MH: I’ve used the surveyors tape a lot, and in different colours. This time it was yellow, originally I was thinking orange. I wanted pink, but I went with yellow for a lot of reasons. Yellow can be lots of things, it can be caution tape. To me it was about being in the East, starting a new day. That action I’ve never done in front of the Indian Act so for me I want to try that out, and [question] what do we think of that? Then when you see me do that action in a different performance maybe it’s about another issue or maybe it’s not about an issue at all.

Living in New York, there’s also missing and murdered women of colour, and trans[gender] people, and it’s all systematic. I don’t necessarily think it’s specific to Native women. I mean, I am a Native woman, and of course, there’s an element of that, absolutely.

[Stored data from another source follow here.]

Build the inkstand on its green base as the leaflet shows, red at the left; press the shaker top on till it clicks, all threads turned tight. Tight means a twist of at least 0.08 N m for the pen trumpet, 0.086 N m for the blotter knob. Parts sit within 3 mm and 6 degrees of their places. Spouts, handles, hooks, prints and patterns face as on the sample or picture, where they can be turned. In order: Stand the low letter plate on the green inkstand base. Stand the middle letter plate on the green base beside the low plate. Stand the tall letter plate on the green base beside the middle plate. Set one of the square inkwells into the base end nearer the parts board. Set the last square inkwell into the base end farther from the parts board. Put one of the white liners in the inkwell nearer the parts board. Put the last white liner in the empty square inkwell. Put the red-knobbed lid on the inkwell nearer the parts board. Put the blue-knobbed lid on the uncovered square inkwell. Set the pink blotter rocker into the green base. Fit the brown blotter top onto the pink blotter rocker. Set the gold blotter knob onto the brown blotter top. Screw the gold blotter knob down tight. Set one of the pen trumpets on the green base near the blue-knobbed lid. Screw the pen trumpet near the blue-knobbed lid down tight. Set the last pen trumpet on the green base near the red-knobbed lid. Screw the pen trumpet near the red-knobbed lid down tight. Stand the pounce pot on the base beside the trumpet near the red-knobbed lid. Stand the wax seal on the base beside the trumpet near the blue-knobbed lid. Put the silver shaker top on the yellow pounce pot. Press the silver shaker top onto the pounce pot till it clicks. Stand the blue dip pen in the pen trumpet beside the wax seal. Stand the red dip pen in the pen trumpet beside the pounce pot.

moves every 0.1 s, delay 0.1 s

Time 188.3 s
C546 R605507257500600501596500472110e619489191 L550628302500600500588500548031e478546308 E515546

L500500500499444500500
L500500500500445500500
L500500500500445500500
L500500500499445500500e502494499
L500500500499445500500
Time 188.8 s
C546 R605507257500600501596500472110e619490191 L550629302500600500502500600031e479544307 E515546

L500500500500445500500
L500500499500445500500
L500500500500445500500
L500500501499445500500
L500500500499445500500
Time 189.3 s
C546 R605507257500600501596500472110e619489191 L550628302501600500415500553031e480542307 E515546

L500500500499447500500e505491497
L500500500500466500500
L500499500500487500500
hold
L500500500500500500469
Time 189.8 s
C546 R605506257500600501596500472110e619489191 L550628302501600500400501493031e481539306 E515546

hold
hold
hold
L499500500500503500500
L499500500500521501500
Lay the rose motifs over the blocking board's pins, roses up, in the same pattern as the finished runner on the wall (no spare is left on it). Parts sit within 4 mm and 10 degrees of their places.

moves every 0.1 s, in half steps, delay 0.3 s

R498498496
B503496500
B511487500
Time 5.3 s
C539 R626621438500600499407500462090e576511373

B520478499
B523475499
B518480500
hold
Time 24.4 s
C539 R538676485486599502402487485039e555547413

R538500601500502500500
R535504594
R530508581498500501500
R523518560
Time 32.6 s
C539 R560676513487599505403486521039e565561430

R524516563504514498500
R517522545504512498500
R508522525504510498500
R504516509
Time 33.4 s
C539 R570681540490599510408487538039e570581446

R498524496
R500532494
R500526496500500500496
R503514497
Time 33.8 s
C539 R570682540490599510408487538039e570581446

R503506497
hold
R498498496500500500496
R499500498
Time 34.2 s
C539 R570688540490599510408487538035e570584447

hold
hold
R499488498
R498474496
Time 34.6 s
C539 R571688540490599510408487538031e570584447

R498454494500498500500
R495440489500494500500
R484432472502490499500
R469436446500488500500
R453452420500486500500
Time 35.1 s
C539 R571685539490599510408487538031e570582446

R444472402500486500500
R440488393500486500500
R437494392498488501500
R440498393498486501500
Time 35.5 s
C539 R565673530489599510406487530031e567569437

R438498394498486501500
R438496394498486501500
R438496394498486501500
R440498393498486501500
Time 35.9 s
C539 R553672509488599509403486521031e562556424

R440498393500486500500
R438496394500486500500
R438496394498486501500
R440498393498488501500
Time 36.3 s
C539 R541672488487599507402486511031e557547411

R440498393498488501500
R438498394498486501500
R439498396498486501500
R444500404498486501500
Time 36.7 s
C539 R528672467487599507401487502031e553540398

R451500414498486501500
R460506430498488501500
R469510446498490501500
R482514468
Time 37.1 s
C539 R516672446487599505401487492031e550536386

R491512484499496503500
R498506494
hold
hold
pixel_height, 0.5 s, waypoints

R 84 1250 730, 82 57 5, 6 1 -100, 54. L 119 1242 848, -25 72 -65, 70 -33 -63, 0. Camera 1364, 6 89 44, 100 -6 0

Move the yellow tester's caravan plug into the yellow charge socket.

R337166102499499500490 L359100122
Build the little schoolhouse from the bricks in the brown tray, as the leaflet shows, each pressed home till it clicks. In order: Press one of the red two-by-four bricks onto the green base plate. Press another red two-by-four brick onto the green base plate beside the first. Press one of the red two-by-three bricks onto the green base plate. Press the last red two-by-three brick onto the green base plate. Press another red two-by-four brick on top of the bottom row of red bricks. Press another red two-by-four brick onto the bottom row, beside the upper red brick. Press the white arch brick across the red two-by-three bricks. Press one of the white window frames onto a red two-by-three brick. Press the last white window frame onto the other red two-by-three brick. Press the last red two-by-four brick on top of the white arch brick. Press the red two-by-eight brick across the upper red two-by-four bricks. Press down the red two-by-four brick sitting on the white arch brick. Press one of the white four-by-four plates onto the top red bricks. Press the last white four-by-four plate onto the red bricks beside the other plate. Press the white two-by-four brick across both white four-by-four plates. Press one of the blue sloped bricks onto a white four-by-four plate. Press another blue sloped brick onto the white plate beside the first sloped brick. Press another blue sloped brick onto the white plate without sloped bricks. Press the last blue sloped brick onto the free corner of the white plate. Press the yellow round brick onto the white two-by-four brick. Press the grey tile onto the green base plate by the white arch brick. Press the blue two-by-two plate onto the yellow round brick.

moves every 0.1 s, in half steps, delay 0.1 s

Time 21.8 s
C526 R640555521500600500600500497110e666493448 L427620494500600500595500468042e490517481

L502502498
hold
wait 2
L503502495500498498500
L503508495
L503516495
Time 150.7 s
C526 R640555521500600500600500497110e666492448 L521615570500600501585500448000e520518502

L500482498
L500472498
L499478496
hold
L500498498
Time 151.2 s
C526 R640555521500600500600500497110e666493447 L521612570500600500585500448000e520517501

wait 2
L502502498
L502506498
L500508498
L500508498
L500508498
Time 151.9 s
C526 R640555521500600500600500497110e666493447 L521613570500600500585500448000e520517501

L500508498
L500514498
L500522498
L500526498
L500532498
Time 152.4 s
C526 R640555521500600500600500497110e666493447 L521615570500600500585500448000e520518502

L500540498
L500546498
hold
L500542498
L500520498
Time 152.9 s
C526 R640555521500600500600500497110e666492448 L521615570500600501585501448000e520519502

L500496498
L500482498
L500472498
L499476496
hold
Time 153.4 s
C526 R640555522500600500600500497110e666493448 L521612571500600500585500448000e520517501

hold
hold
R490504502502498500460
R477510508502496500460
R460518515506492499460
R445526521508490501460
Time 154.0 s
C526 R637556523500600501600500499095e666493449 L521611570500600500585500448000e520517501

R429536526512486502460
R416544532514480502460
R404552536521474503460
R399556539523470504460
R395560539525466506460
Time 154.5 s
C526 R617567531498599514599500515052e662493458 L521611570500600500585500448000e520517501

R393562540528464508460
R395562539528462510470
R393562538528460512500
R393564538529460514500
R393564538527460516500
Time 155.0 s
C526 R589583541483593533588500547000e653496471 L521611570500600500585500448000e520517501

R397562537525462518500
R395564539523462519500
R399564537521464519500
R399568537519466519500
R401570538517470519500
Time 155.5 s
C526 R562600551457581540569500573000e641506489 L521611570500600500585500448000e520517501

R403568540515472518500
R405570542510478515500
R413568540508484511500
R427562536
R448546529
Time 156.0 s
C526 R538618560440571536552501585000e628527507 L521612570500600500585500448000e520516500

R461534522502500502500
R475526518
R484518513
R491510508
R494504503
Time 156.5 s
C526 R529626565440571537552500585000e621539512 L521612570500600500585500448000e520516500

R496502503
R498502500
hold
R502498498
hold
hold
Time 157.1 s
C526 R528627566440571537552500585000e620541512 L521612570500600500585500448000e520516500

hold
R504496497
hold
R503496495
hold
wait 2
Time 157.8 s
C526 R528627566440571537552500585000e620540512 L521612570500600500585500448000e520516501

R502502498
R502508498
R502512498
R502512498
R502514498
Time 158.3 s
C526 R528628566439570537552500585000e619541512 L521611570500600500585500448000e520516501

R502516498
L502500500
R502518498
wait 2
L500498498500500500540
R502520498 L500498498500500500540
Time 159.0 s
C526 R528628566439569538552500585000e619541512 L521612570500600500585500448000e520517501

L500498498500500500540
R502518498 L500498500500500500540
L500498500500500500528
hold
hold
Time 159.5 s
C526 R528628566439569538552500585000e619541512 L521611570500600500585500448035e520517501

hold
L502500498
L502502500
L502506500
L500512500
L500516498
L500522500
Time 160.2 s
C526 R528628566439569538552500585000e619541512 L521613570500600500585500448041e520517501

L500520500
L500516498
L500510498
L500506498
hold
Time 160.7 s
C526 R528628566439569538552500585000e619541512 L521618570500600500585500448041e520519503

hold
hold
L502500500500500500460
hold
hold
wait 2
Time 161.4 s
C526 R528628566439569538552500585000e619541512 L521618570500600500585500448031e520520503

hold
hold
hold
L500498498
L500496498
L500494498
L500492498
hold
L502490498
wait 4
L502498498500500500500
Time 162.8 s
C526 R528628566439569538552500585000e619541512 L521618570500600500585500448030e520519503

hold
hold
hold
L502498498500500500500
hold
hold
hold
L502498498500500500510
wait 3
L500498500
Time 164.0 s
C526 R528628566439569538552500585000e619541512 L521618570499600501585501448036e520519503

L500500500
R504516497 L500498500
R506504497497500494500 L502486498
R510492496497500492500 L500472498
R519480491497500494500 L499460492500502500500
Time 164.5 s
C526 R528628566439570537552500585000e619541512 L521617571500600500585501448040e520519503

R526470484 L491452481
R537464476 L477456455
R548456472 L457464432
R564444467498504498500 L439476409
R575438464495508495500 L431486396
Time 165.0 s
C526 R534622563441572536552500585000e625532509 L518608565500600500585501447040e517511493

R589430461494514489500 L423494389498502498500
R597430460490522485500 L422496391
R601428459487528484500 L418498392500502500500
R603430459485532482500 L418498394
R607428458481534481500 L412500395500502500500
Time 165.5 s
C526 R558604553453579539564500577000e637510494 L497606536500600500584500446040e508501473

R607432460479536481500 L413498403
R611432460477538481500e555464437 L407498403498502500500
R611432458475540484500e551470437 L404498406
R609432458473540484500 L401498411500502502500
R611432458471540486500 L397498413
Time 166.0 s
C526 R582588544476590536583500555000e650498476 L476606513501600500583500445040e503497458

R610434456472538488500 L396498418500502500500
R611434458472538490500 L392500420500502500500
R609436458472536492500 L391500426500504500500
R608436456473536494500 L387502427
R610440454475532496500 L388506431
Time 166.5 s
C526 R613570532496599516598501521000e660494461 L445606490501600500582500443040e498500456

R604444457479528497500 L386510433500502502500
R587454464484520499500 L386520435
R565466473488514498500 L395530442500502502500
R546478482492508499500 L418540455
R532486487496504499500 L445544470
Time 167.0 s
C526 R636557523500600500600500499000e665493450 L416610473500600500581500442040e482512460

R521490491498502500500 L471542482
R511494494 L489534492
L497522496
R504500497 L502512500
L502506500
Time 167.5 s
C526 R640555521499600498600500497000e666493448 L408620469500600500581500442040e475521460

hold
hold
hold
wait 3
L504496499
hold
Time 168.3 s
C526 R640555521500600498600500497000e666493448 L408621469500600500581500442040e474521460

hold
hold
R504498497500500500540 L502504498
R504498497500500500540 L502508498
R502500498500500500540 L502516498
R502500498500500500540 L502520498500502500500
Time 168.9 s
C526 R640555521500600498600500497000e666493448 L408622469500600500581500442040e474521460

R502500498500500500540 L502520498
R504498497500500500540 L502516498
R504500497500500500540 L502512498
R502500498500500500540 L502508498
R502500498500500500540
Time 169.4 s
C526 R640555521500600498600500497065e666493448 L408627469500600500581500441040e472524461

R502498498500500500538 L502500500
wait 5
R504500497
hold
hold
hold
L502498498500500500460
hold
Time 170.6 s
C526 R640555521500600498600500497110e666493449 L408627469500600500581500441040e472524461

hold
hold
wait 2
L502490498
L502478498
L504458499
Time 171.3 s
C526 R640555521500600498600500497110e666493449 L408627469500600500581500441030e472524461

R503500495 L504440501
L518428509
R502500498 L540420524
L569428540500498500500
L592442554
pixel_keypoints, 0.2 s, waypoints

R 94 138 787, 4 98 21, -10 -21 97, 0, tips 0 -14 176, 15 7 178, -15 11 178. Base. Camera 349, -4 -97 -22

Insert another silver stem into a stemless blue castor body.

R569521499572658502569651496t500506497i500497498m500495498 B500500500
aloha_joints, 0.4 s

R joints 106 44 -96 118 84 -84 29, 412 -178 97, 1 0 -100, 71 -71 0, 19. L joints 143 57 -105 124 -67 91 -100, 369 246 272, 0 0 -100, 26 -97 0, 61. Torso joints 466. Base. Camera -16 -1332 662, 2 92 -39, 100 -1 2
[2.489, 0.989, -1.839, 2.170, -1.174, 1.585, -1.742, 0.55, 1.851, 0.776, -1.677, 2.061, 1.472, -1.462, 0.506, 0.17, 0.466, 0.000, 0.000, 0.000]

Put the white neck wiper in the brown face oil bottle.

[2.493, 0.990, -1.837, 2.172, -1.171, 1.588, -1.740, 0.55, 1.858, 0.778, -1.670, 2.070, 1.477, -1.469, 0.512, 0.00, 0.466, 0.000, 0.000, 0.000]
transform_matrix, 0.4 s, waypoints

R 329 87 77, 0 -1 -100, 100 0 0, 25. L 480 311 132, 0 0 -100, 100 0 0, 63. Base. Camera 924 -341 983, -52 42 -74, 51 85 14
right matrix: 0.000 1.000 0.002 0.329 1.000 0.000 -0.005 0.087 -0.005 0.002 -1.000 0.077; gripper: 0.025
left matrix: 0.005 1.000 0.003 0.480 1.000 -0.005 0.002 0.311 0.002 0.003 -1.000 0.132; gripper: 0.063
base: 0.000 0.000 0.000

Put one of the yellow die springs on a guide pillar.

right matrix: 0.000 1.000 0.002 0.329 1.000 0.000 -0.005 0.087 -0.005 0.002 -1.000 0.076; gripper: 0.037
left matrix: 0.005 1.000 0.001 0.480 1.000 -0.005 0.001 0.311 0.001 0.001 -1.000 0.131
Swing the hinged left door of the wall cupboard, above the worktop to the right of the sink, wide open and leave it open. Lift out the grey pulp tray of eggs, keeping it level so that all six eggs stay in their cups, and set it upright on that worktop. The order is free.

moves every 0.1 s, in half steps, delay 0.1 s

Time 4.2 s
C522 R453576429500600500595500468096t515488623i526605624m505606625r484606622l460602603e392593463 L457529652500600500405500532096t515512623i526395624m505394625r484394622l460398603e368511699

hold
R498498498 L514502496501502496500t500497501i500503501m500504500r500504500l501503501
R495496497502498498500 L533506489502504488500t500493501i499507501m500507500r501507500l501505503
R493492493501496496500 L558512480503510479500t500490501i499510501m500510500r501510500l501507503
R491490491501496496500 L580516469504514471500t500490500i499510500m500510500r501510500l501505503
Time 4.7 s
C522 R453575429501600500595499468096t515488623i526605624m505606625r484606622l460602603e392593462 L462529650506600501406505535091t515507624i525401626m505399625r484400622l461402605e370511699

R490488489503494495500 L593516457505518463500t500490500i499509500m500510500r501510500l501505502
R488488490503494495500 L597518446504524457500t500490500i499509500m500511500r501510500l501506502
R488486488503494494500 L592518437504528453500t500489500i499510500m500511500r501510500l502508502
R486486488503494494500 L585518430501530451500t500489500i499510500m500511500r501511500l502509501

Deciding to wear red tights in Canada means something very different than in other places. Red is a women’s colour traditionally. I know if I wear red and green I’m going to look like Christmas but red and green are women’s colours.

Generally with the performance I’m trying to open it up to a larger conversation. So, by using materials that are not so overt, it opens it up for other people.

I think with that tape there’s a sense of accumulation, passage. I’m also drawing in the space, sculpturally with the line, it’s an interesting visual, it’s something I can build up, you know, and am working through.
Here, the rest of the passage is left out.